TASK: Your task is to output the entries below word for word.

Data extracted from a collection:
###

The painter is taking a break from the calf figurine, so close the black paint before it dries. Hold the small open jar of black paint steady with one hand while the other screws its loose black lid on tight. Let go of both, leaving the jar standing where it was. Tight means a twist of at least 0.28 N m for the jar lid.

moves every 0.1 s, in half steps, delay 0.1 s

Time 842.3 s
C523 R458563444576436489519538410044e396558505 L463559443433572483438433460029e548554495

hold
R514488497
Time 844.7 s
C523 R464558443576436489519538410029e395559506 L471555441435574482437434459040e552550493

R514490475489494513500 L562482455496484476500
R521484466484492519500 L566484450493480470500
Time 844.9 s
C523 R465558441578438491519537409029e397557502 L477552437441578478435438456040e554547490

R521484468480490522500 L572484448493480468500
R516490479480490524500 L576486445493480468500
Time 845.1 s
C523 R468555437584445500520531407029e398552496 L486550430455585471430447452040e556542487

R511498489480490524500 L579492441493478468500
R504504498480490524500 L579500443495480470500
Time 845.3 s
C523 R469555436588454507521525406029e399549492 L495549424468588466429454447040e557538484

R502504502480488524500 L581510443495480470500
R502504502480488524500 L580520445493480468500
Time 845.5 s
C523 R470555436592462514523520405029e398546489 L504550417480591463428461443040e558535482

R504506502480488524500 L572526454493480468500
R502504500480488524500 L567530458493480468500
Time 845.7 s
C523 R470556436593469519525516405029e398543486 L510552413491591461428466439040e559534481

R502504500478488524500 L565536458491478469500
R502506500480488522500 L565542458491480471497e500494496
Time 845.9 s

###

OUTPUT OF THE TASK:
The painter is taking a break from the calf figurine, so close the black paint before it dries. Hold the small open jar of black paint steady with one hand while the other screws its loose black lid on tight. Let go of both, leaving the jar standing where it was. Tight means a twist of at least 0.28 N m for the jar lid.

moves every 0.1 s, in half steps, delay 0.1 s

Time 842.3 s
C523 R458563444576436489519538410044e396558505 L463559443433572483438433460029e548554495

hold
R514488497
Time 844.7 s
C523 R464558443576436489519538410029e395559506 L471555441435574482437434459040e552550493

R514490475489494513500 L562482455496484476500
R521484466484492519500 L566484450493480470500
Time 844.9 s
C523 R465558441578438491519537409029e397557502 L477552437441578478435438456040e554547490

R521484468480490522500 L572484448493480468500
R516490479480490524500 L576486445493480468500
Time 845.1 s
C523 R468555437584445500520531407029e398552496 L486550430455585471430447452040e556542487

R511498489480490524500 L579492441493478468500
R504504498480490524500 L579500443495480470500
Time 845.3 s
C523 R469555436588454507521525406029e399549492 L495549424468588466429454447040e557538484

R502504502480488524500 L581510443495480470500
R502504502480488524500 L580520445493480468500
Time 845.5 s
C523 R470555436592462514523520405029e398546489 L504550417480591463428461443040e558535482

R504506502480488524500 L572526454493480468500
R502504500480488524500 L567530458493480468500
Time 845.7 s
C523 R470556436593469519525516405029e398543486 L510552413491591461428466439040e559534481

R502504500478488524500 L565536458491478469500
R502506500480488522500 L565542458491480471497e500494496
Time 845.9 s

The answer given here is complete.